Rémy Degenne (Mar 20 2024 at 15:32):
https://github.com/RemyDegenne/testing-lower-bounds
Patrick Massot (Mar 20 2024 at 15:40):
Ok, I understand. The workflow file still installs leanblueprint from the client branch that was my dev branch.
Patrick Massot (Mar 20 2024 at 15:42):
It means you created this blueprint during the testing phase of the client.

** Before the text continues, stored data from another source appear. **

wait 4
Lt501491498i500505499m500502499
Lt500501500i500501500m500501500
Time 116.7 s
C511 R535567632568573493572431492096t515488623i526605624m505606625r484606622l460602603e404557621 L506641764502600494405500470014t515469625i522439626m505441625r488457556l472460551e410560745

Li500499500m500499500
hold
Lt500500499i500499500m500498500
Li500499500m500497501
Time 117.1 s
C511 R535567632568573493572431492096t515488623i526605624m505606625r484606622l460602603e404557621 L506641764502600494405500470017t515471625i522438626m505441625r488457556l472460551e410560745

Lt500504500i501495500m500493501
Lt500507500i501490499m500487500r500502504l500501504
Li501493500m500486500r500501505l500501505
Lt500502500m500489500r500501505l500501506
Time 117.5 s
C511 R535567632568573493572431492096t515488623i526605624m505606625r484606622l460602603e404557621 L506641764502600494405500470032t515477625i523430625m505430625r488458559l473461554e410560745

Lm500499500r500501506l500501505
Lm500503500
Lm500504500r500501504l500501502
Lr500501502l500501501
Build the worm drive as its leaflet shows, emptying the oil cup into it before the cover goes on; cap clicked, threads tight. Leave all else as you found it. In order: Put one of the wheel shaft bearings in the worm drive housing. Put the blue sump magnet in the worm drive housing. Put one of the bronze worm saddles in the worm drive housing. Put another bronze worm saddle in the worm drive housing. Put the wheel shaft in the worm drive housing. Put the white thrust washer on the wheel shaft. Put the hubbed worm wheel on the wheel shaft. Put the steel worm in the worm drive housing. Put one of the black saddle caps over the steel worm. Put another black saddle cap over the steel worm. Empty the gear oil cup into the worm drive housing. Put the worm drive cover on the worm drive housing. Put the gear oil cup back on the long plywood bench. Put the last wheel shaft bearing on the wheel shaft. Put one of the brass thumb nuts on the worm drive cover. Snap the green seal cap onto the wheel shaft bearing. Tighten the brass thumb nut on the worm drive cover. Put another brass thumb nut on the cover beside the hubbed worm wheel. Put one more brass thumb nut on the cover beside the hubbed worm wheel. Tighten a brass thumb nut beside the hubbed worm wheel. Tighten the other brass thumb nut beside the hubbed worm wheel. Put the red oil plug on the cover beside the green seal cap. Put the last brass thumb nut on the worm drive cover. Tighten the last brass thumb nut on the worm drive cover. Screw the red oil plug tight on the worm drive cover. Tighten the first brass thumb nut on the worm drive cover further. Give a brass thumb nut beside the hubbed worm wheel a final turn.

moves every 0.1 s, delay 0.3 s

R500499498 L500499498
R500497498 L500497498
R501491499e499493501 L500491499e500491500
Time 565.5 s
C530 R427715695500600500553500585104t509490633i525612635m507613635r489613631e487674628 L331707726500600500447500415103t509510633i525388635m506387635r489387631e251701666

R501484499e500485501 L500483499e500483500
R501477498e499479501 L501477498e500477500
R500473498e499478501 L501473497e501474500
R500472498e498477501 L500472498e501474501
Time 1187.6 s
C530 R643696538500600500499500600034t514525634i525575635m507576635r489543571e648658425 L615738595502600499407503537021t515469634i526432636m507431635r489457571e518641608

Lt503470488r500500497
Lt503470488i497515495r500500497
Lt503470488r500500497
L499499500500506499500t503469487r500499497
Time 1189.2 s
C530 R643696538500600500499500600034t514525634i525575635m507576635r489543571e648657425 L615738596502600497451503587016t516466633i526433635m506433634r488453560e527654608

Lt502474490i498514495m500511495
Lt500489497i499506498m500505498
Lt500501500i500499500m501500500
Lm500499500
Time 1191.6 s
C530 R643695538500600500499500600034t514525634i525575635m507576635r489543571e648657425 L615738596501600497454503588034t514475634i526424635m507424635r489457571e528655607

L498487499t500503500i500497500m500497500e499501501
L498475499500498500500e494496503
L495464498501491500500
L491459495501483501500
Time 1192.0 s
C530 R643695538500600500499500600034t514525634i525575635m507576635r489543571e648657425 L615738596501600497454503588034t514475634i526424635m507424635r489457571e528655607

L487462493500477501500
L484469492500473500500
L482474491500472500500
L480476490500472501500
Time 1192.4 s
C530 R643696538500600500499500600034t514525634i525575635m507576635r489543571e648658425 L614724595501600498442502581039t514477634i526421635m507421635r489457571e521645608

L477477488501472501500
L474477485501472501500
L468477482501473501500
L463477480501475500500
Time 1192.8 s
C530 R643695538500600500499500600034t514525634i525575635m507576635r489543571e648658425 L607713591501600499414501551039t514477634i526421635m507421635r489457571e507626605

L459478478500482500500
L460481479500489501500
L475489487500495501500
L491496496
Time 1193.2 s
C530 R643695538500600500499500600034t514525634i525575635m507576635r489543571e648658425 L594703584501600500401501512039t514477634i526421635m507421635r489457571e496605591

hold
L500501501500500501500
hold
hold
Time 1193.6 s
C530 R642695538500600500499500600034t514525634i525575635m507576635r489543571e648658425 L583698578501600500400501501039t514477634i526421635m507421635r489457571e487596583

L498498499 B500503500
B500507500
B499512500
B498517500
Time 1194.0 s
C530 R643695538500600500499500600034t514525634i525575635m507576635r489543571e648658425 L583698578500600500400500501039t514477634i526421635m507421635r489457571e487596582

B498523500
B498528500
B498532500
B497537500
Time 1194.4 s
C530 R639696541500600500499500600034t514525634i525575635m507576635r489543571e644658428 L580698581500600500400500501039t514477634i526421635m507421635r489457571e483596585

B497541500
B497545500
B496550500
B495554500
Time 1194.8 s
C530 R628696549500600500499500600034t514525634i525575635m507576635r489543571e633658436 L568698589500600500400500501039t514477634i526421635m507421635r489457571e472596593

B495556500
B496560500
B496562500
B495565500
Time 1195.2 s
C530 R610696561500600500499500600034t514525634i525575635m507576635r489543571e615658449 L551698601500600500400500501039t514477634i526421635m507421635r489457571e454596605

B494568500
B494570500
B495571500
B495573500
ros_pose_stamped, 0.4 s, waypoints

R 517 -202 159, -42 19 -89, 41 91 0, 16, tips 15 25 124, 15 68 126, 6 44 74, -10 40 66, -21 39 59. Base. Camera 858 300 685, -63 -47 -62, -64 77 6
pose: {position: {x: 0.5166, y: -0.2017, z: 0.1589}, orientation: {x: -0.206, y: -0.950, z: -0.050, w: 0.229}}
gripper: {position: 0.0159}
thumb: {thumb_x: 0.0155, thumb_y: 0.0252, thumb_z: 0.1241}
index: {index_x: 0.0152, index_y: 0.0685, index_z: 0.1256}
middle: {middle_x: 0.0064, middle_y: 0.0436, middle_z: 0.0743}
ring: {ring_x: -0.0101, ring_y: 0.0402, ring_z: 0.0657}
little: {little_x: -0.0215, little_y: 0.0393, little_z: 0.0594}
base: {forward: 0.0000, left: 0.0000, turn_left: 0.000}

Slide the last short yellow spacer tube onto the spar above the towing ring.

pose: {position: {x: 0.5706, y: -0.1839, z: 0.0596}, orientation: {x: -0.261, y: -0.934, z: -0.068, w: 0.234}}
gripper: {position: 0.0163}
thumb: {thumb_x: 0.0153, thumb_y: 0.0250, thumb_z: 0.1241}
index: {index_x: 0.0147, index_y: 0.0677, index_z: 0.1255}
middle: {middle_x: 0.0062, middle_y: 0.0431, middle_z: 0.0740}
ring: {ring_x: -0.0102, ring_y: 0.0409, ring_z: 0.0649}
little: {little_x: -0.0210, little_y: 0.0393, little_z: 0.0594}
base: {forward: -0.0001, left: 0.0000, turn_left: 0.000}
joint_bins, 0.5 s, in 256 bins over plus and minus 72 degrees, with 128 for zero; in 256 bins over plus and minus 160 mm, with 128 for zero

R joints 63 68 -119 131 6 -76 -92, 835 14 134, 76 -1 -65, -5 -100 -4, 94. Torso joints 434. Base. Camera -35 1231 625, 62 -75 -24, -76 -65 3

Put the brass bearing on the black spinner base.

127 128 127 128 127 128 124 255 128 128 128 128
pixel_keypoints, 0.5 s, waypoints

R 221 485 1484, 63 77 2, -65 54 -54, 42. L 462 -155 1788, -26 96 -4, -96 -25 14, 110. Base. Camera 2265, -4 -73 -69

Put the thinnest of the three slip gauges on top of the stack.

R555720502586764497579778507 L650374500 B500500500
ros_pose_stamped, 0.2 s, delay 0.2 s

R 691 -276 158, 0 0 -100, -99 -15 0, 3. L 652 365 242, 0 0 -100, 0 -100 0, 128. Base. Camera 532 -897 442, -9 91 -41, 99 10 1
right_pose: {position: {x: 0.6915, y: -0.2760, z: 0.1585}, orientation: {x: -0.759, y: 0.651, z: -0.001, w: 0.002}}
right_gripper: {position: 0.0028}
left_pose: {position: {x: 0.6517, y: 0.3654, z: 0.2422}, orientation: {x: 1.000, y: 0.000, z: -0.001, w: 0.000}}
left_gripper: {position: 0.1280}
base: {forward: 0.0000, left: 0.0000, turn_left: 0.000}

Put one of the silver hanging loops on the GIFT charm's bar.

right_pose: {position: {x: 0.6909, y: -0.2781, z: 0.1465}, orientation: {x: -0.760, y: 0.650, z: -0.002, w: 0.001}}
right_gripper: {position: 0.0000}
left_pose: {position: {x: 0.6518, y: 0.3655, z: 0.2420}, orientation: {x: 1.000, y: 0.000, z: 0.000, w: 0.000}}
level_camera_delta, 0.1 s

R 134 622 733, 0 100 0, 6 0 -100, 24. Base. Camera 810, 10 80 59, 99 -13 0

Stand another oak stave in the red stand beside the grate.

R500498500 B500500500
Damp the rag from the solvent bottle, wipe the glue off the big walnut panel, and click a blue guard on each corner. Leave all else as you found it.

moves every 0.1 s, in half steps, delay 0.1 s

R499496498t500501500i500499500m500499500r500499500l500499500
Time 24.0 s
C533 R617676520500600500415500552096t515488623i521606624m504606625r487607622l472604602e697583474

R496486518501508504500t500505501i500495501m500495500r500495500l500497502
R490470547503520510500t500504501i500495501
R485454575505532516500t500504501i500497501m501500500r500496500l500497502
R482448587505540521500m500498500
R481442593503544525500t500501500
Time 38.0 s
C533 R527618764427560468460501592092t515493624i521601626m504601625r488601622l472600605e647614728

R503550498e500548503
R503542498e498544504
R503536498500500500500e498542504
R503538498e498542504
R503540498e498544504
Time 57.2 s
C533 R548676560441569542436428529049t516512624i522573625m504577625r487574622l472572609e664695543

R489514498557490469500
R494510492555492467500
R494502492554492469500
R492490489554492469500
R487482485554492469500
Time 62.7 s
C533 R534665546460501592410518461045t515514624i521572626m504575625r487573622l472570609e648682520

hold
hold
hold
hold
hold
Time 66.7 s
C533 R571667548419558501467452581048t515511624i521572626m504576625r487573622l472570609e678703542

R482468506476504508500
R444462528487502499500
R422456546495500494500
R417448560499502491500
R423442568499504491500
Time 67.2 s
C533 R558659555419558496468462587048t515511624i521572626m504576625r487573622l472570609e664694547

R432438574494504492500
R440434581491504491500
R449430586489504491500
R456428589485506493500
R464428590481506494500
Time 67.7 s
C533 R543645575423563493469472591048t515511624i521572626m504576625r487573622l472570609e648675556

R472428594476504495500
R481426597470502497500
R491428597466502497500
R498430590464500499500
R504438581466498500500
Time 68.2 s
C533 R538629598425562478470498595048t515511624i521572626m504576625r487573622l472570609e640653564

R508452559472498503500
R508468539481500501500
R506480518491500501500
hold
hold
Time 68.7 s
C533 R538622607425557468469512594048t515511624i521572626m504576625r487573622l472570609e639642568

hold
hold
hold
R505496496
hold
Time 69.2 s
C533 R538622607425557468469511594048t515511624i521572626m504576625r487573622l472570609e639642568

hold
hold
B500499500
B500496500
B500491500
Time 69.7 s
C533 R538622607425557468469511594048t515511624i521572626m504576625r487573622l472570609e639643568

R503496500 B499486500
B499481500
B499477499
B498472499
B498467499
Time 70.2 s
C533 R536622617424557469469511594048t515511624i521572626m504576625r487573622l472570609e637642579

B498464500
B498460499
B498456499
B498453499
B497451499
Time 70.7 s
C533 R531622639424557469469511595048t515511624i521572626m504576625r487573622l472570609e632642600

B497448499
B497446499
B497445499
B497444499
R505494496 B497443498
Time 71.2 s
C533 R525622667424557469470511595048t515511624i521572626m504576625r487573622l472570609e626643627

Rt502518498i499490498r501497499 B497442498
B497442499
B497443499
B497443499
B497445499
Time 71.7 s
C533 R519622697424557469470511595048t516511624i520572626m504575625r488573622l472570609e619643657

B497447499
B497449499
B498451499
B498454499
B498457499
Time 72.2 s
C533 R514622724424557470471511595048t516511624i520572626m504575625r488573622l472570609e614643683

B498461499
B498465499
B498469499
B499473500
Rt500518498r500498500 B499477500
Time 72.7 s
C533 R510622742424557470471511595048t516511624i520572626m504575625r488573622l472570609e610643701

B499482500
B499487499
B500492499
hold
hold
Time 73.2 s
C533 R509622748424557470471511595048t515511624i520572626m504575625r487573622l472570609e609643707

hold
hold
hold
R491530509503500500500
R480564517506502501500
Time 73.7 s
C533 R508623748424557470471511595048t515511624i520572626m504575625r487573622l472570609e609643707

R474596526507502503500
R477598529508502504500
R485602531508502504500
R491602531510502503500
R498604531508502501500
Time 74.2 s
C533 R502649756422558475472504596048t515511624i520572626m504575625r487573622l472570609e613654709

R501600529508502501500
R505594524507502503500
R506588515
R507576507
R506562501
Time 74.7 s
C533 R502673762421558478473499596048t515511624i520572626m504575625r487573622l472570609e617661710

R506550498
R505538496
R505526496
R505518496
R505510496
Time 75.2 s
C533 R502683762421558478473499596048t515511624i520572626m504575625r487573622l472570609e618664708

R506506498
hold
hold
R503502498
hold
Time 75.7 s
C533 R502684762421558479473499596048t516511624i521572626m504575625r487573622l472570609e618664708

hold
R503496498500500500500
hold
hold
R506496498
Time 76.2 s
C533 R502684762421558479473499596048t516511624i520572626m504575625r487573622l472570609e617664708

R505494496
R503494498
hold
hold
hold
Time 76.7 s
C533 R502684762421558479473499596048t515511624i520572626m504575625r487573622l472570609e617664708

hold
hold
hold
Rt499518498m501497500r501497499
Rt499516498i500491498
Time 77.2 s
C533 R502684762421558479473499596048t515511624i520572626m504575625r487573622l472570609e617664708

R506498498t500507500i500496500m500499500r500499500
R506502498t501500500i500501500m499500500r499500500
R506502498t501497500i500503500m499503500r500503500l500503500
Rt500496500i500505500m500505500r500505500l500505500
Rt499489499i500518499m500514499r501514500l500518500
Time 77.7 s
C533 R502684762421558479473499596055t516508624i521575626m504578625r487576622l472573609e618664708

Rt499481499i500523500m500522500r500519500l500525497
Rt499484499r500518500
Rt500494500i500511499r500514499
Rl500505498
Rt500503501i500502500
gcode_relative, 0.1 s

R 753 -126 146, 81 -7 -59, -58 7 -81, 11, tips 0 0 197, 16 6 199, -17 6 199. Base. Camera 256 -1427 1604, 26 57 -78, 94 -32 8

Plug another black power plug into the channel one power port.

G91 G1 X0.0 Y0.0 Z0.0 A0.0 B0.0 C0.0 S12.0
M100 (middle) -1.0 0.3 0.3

Patrick Massot (Mar 20 2024 at 15:43):
https://github.com/RemyDegenne/testing-lower-bounds/pull/1
Rémy Degenne (Mar 20 2024 at 15:44):
Thanks a lot!
Sam van G (Mar 27 2024 at 10:34):
Hello!
@María Inés de Frutos Fernández and I are installing Leanblueprint following the instructions here, but running the command pip install git+https://github.com/PatrickMassot/leanblueprint.git@client
only gets us to version 0.0.3. Is this wanted behavior?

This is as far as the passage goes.